Evidentemente, a própria mesquita Assalam é um símbolo daquele
sentimento, emblemático do relacionamento conturbado da França
com a sua população muçulmana. Ela é tão pequena que, durante as
celebrações do Ramadã --uma festa religiosa que dura um mês, um
período de abstinência durante o qual um número maior de
muçulmanos participa dos serviços religiosos-- a multidão de
fiéis não raro se espalha do lado de fora, pela calçada, para
rezar.
Os muçulmanos do bairro pediram repetidamente às autoridades da
cidade para que elas os ajudem a construir uma nova mesquita,
que seja maior. Mas uma lei de 1905 proíbe estritamente o
financiamento público de instituições religiosas. Contudo, para
os muçulmanos, tudo ocorre como se a França não estivesse nem aí
com eles.
A despeito da frustração e dos sentimentos de isolamento que
predominam em La Goutte d'Or, o bairro não foi atingido pelos
distúrbios que ocorreram ao longo das últimas duas semanas. O
próprio Kimara, apesar de ter se recusado a revelar seu
sobrenome por temer pela sua segurança, reconhece que as coisas
poderiam ser piores.
"A vida é muito mais difícil do outro lado do Périphérique",
diz. O Périphérique é o rodo-anel que cerca o coração da capital
francesa. É uma faixa de concreto que serve de divisa entre a
cidade-luz e os seus subúrbios sombrios.
La Courneuve
Durante os anos 80, o governo francês desenvolveu um ambicioso
programa de renovação urbana. A idéia era de se livrar dos
projetos arquitetônicos de concreto, com os seus edifícios
maiores e visualmente mais agressivos, nos subúrbios da capital
do país, para privilegiar a construção de estruturas menores e
mais aconchegantes.
A cidade de La Courneuve, imprensada entre o barulhento e
poluído Périphérique e uma vasta zona industrial, foi escolhida
para ser o ponto de partida do projeto. E, mais especificamente,
uma área chamada "La Cité des 4.000" (a Cidade dos 4.000).
Até então uma massa de concreto, visualmente agressiva, "a
Cidade dos 4.000" deveria supostamente se tornar o símbolo de um
novo começo. Em vez disso, ela se tornou um símbolo de
esperanças perdidas e de uma política de imigração fracassada.

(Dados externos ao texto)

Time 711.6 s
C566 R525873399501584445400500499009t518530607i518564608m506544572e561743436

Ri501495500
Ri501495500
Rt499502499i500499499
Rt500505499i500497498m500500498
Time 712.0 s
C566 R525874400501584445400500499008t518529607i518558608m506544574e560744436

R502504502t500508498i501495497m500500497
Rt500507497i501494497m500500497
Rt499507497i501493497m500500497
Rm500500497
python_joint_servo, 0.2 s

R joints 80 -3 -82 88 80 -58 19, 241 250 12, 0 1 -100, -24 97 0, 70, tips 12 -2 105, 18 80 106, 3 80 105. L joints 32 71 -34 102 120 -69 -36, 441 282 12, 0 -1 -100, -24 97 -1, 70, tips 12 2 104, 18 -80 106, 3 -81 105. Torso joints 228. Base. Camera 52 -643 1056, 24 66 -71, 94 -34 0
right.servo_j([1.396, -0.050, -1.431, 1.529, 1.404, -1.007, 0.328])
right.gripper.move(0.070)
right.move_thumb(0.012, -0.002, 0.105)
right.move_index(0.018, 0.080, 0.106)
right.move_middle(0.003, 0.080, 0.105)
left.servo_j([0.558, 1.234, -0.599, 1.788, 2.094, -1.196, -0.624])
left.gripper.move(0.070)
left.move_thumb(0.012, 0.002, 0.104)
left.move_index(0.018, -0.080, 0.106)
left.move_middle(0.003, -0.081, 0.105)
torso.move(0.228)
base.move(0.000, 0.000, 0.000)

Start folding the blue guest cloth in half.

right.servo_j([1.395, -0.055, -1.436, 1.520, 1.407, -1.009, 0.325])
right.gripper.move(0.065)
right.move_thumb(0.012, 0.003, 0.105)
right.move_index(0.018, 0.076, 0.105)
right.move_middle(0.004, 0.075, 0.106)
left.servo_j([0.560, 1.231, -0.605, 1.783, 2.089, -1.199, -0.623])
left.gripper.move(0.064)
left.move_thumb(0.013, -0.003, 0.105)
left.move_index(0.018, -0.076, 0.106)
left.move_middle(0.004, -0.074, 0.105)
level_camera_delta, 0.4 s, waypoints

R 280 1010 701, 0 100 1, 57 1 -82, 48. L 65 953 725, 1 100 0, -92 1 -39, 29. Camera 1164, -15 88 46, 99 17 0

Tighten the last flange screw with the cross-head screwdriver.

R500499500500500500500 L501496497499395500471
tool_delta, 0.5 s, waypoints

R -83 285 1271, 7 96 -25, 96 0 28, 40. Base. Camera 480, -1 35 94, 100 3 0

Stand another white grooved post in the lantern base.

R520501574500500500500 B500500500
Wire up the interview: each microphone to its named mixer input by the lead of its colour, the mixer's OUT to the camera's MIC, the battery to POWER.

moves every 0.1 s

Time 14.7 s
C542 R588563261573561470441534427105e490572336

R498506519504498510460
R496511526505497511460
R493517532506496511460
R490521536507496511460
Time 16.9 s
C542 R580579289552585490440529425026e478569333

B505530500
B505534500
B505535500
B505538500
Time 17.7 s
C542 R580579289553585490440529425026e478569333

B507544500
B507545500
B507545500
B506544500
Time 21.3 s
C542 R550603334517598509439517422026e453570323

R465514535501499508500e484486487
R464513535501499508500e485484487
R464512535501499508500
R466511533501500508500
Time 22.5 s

Hoje, cerca de 15.000 pessoas moram neste bairro --a maioria
deles em moradias cinzentas, construídas às pressas no início
dos anos 60 para abrigar imigrantes norte-africanos. Nesta
região, a taxa de desemprego subiu para 24% --sendo até mais
elevada entre os jovens de La Courneuve. Entre eles, a
frustração e a cólera são os sentimentos que predominam.
Nadia, uma argelina de 53 anos, está aguardando nervosamente na
calçada, na frente da delegacia do bairro, junto com um grupo de
amigos e parentes. A sua filha de 16 anos foi presa há poucos
instantes e está sendo interrogada, sob suspeita de ter
assaltado uma mulher na rua.
"Algumas testemunhas disseram aos tiras que ela não fez nada",
garante Nadia. "Mas eles responderam simplesmente que eles não
podiam confiar em pessoas como nós. Os tiras estabelecem suas
próprias leis aqui".
Esta opinião é compartilhada por muitos moradores do bairro.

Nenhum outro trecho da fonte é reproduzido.